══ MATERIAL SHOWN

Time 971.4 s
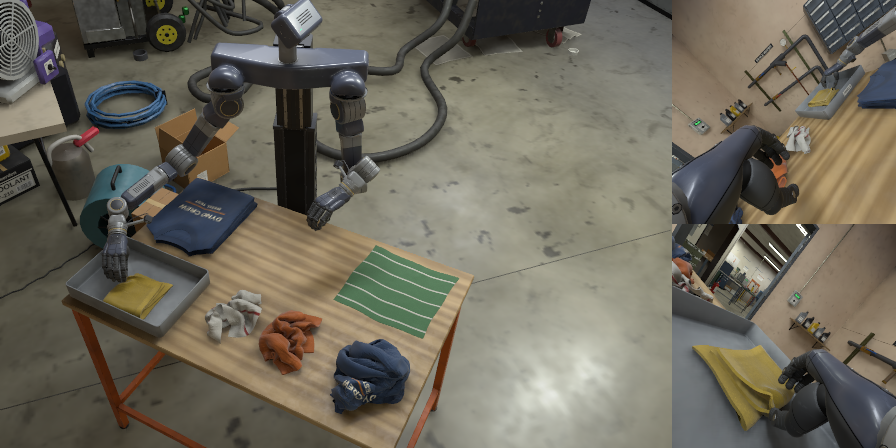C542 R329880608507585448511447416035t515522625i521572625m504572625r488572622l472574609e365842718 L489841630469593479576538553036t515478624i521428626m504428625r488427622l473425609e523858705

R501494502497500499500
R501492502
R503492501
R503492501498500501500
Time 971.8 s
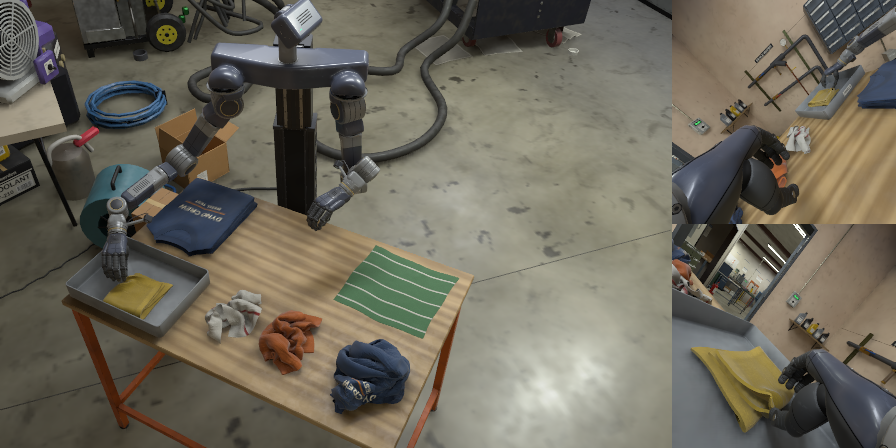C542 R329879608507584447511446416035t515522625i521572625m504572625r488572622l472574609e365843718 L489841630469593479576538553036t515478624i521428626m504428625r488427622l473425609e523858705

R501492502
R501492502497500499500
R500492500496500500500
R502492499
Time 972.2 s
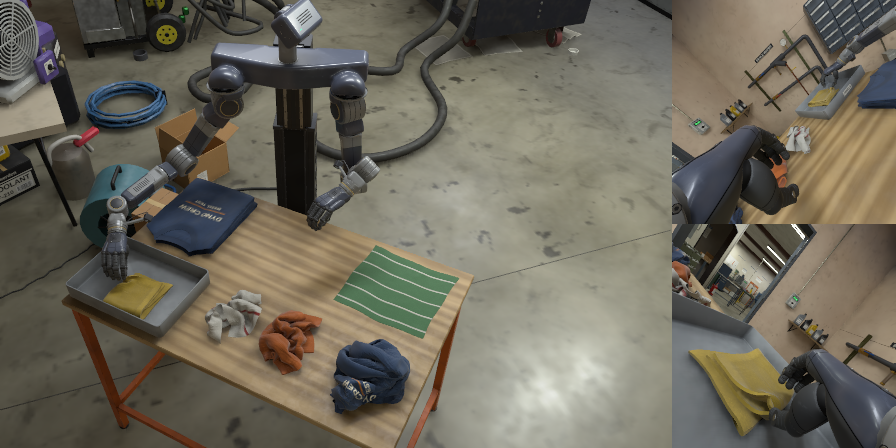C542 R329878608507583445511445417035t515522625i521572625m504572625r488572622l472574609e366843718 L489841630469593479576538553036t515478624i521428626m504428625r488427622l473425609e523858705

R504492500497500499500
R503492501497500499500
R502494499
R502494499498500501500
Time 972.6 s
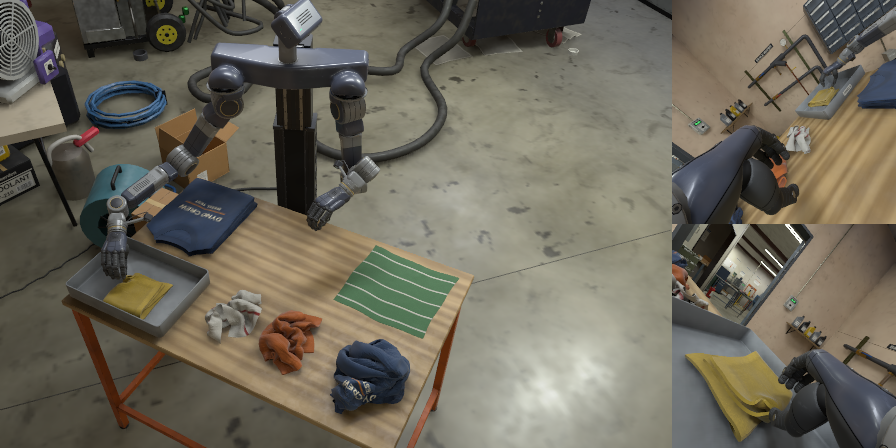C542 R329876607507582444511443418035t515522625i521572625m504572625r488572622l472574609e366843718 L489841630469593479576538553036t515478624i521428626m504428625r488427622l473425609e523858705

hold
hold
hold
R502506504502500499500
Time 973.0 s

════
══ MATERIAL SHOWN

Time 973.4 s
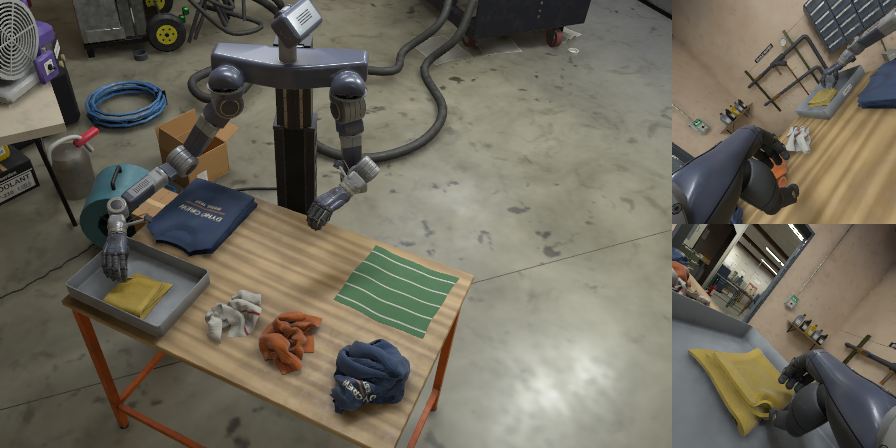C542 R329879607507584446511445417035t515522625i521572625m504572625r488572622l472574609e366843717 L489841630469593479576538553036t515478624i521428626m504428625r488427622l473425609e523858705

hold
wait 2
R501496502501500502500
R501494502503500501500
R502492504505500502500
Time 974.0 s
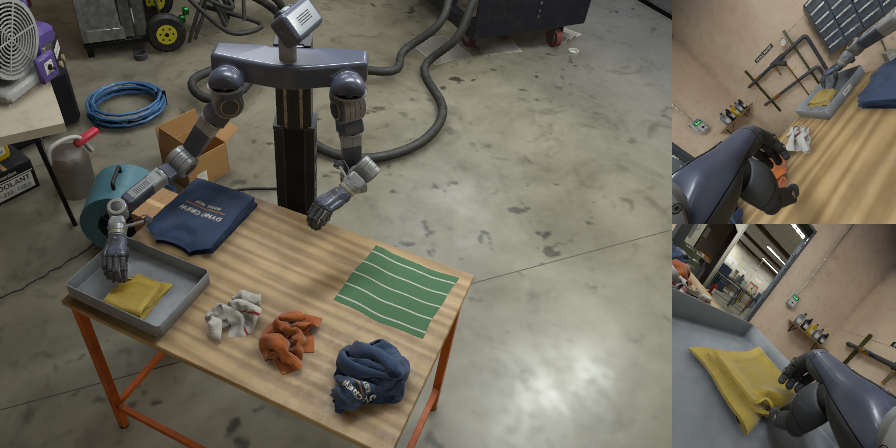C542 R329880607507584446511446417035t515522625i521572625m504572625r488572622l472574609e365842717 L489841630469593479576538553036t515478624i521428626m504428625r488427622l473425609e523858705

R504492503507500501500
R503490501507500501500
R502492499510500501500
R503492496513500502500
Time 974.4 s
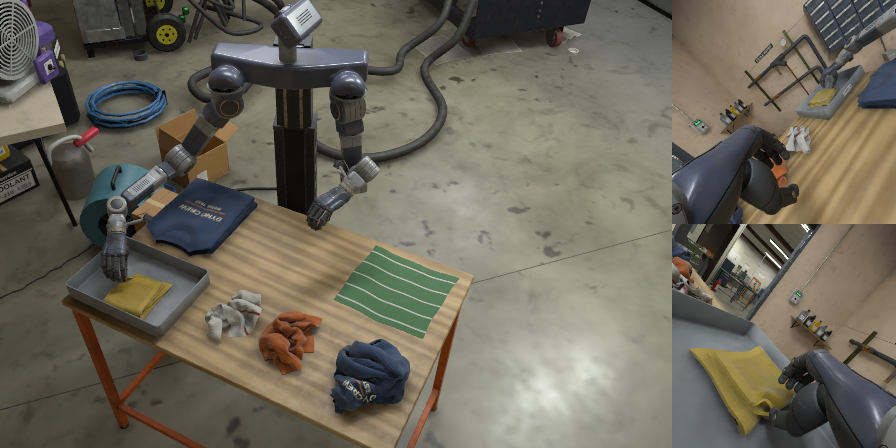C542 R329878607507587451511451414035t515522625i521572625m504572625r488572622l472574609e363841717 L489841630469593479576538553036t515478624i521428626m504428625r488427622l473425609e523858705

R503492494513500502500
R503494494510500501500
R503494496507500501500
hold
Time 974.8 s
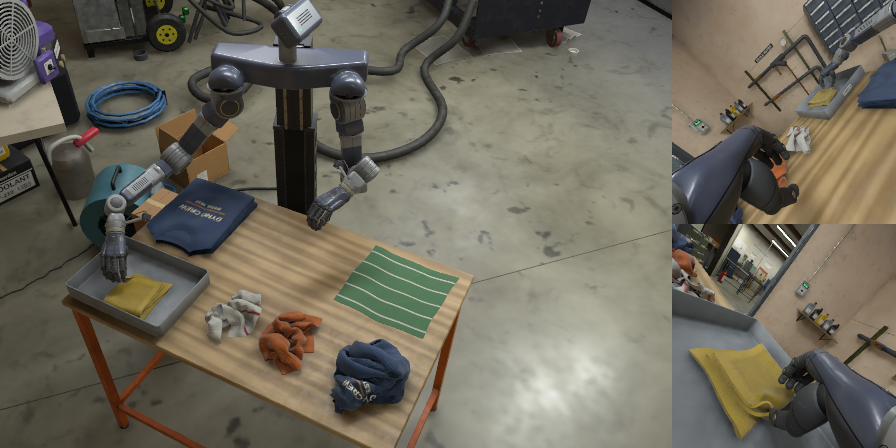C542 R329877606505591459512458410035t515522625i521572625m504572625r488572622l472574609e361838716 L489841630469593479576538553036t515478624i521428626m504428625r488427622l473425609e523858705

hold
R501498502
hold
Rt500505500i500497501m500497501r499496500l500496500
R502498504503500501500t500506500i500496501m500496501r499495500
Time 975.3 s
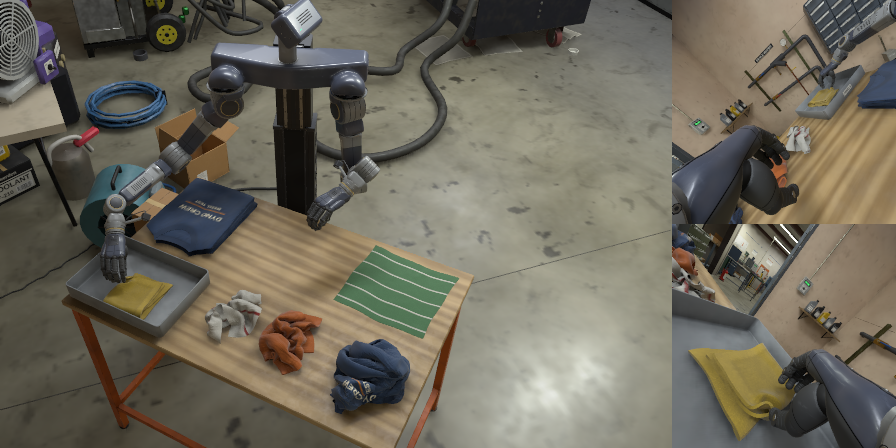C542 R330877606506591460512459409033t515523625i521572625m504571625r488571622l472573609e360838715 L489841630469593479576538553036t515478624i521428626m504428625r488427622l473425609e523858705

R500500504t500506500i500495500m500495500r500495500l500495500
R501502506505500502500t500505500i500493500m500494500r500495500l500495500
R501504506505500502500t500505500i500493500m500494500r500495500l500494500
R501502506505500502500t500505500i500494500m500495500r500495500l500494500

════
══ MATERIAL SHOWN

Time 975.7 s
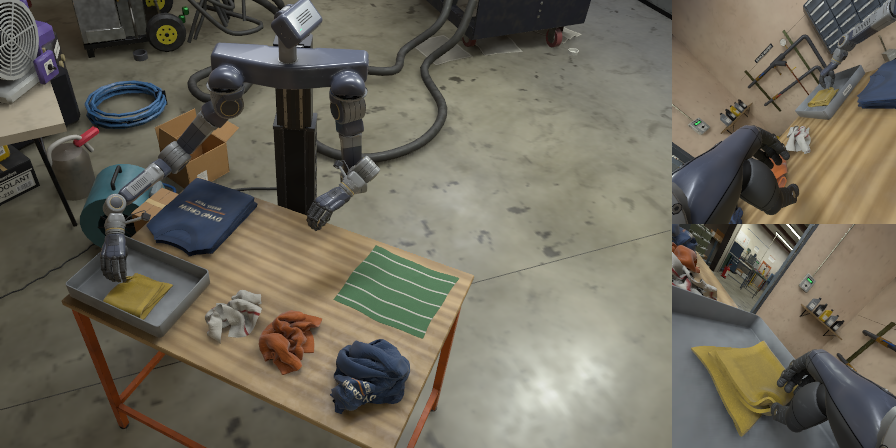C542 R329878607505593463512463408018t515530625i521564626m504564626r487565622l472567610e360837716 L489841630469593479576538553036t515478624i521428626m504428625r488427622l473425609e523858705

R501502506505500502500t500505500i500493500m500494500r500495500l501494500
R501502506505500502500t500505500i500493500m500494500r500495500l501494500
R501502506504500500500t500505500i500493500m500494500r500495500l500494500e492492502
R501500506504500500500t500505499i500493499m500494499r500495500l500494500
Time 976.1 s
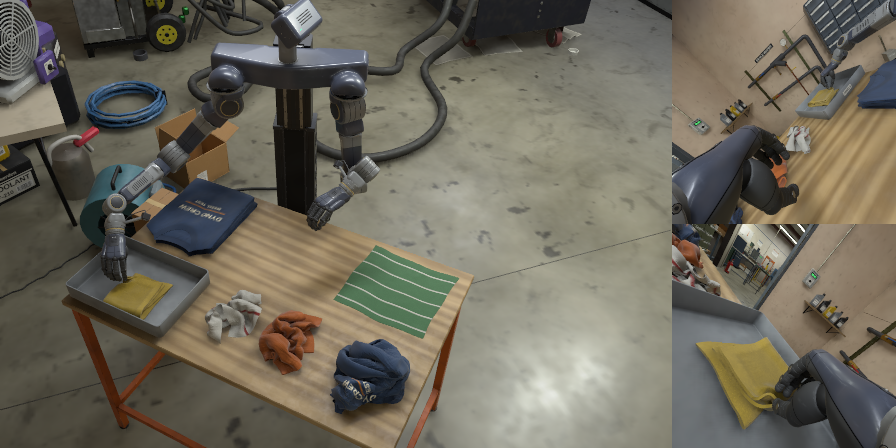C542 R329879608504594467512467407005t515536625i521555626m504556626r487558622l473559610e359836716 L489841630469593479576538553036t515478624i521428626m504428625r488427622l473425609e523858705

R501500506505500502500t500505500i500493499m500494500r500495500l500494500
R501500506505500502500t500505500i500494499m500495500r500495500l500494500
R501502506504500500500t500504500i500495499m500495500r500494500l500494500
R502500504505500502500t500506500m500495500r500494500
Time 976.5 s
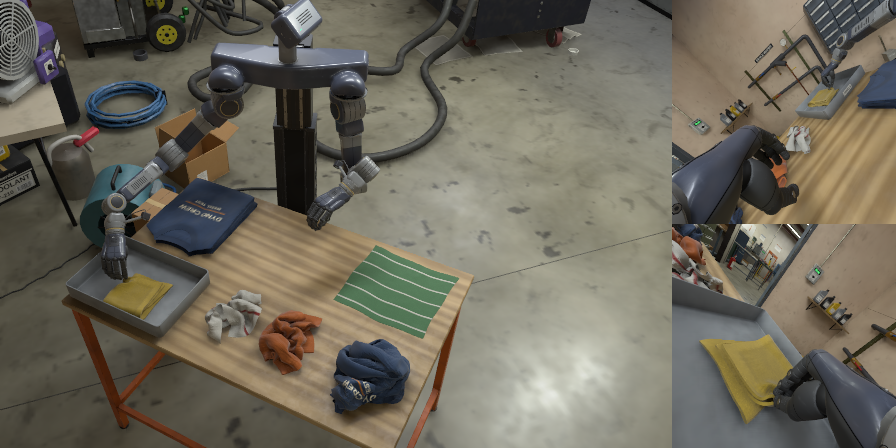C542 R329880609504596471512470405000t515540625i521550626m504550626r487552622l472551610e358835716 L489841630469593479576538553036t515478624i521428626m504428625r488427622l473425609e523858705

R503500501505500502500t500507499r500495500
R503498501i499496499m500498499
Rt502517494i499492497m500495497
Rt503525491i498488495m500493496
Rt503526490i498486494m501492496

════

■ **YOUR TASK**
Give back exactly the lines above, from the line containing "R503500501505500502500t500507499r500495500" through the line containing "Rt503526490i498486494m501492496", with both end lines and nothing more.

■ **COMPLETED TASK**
R503500501505500502500t500507499r500495500
R503498501i499496499m500498499
Rt502517494i499492497m500495497
Rt503525491i498488495m500493496
Rt503526490i498486494m501492496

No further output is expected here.